Mazzella uses an ISO procedure to proof test its repair work for both mechanical and welded chain slings. Any sling proof tested by Mazzella is done per the proof load requirements in the ASME B30.9 Slings standard, and then, inspected for any damage done to the links or other components before returning it to service.
“When inspecting mechanical or welded chain slings, the process is the same for rigging technicians,” says Tom Horner, Mazzella’s Rigging Inspection Manager. “You have to pay more attention when inspecting a mechanical chain sling because mechanical components may affect the way a chain sling hangs off a crane hook or lays on a table or the ground.
“If you have an assembly with four legs and extra adjusters, that’s a lot hanging off a large master link. If those extra components get kinked or bunched up, it may cause the four hooks at the bottom to look like they’re hanging unevenly — which may give an indication of stretch to the untrained eye.”
Pros and Cons of Welded Chain Slings
- No mechanical components that could wear out quicker
- Sling repairs are done by experts – usually the sling manufacturer or a qualified person – before being put back in service
- Sling repairs are proof tested and certified after assembly for workmanship/strength of the welds
- Offers users durability and long-lasting life when maintained and inspected regularly
- Because of the heat-treating process, welded chain slings take more time to fabricate or repair
- Welded chain slings require specialized welding equipment and certified manufacturers to repair
- May require longer lead time when ordering due to welding and heat-treating processes
Pros and Cons of Mechanical Chain Slings
- Easier and quicker to repair
- Slings can be repaired/modified by qualified on-site personnel
- Offers users durability and long-lasting life when maintained and inspected regularly
- Components can wear out quicker than on a welded chain sling
- People on-site can make adjustments
- How is that a pro AND con?
- Because you take on the liability that the repair is done right. If it fails, you and your company would be liable for any damages to persons/property if that adjustment was done improperly.
- You are required to update the sling tag and put your company name on it because of the modifications.
- Because repairs require proof testing, a company doing their own repairs must either send out repaired slings to have them tested, or they must invest in proof test equipment to adequately do the tests.

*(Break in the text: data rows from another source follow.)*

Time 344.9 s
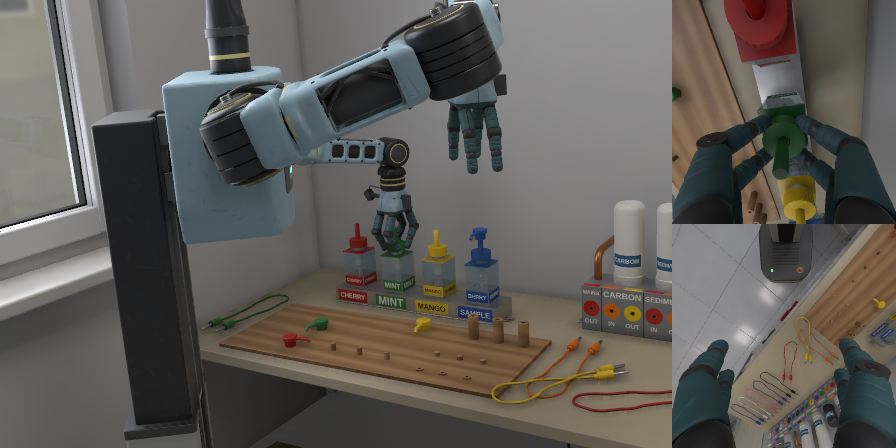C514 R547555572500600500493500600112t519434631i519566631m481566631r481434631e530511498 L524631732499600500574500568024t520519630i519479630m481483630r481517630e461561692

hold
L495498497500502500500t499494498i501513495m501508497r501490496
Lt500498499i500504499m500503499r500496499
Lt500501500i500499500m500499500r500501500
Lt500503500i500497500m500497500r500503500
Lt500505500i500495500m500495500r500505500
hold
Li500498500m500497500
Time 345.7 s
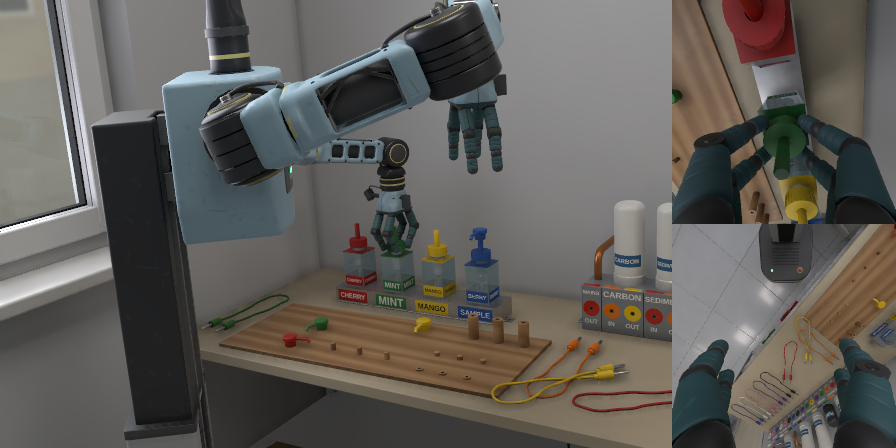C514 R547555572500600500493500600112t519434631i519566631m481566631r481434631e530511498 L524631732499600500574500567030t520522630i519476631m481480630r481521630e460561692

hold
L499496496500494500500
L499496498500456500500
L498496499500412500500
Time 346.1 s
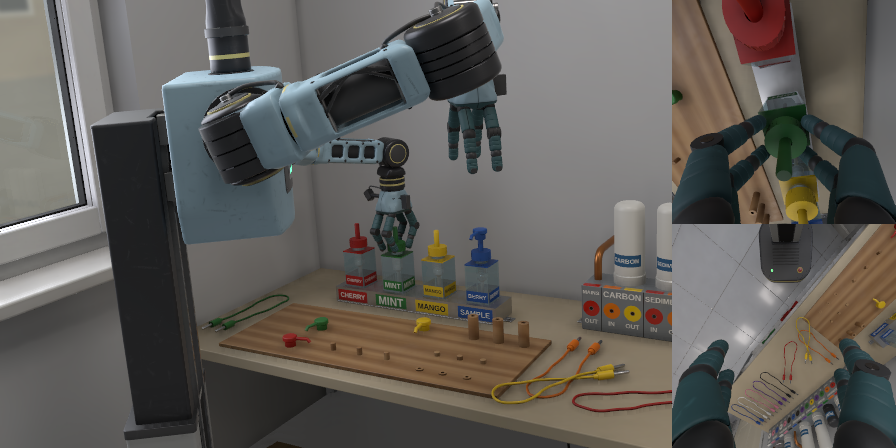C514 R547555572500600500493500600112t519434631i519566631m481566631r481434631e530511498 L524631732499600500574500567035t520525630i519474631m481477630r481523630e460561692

Is There a Difference in Cost?
Neither welded chain sling or mechanical chain sling assemblies have a true advantage when it comes to cost or price differences. For slings of equal configuration and capacity, the price should be pretty much the same. Some factors that may affect the price include differences in:
- Chain diameter
- Grade of chain
- Specialized fittings (hooks, links, rings, etc.)
Wrapping Things Up
So, after reading this article, you have learned:
- The physical differences between welded and mechanical chain slings
- The grades of chain used in sling construction
- The process of replacing broken attachments
- The inspections needed when repairs are done
- The benefits and disadvantages to both types of slings
- The cost difference between welded and mechanical chain slings
This knowledge should help you in making the right buying decisions based on your company’s needs.